Die Erwartungshaltung an die Krankenhausreform 

Die Krankenhausreform ist das Top Thema des Jahres 2023 in der Gesundheitsversorgung. Die ersten Schritte wurden bereits im letzten Jahr eingeleitet und zwei Reformkonsequenzen sind mit den Tagesbehandlungen und dem neuen AOP-Katalog bereits scharf gestellt. Die Debatten wie die Reform im Detail ausgestaltet werden sollte laufen auf Hochtouren.

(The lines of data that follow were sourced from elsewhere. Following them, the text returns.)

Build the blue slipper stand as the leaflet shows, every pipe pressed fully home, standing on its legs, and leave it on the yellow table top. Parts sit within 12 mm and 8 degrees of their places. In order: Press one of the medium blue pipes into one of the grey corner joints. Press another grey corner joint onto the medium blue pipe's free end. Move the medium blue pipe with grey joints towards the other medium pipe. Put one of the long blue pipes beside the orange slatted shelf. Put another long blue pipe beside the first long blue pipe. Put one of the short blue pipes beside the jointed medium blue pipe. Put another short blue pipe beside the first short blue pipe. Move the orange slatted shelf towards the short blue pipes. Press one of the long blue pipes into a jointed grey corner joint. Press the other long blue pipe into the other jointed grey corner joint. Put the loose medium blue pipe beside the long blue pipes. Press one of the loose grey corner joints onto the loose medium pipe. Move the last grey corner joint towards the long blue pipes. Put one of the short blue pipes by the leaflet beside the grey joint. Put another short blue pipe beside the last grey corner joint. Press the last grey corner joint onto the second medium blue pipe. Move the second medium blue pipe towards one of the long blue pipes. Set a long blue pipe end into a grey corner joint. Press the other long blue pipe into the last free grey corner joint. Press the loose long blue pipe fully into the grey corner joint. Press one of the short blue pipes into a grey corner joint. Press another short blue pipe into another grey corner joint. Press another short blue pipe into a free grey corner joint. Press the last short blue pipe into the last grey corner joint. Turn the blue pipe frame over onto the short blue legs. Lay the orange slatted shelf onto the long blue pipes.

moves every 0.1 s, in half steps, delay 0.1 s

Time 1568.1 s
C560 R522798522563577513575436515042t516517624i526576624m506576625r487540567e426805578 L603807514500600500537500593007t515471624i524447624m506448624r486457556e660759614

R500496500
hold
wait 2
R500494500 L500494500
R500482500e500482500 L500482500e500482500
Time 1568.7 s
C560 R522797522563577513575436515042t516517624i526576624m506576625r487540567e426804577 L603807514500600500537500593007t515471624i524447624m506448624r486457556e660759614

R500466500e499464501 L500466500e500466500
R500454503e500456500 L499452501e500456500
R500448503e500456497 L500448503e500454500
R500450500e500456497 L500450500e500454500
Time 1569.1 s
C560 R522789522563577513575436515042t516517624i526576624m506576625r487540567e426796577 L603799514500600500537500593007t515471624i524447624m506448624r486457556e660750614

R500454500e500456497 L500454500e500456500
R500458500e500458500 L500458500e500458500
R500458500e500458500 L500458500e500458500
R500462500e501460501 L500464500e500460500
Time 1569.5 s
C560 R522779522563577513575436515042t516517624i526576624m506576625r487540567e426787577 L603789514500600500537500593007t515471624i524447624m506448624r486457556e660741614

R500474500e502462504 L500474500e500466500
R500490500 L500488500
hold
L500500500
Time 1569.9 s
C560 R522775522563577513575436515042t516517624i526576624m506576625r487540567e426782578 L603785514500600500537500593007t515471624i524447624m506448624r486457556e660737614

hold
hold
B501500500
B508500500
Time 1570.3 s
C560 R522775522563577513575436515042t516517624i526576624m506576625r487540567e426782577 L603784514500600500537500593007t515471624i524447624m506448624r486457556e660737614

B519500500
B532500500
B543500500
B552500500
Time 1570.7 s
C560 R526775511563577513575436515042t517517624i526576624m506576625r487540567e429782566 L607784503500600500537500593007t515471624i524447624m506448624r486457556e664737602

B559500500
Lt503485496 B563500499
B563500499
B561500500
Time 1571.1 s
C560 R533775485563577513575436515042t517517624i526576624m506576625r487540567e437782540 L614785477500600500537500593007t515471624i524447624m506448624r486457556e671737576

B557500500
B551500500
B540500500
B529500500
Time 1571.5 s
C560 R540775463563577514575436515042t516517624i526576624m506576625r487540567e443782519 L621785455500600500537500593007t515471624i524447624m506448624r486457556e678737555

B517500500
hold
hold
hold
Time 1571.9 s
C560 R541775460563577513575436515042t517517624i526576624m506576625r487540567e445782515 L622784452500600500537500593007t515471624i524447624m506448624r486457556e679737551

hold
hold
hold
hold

Einige kritisieren den aktuellen Reformentwurf dahingehend, dass die Versorgungsbreite der mitunter gut aufgestellten Kliniken zwischen 200 bis 500 Betten verloren geht. Andere sehen gar einen Verlust der Notfallkapazitäten, wenn Grund- und Regelversorger zu Krankenhäusern mit Versorgungslevel Ii werden könnten. Dass die Versorgung zunehmend ambulanter wird, dürfte klar sein. Ein sehr wichtiger Erfolgsfaktor der Reform werden die potenziellen hybriden Versorgungsmodelle sein und wie diese ausgestaltet, finanziert und mit dem aktuellen ambulanten System verzahnt werden!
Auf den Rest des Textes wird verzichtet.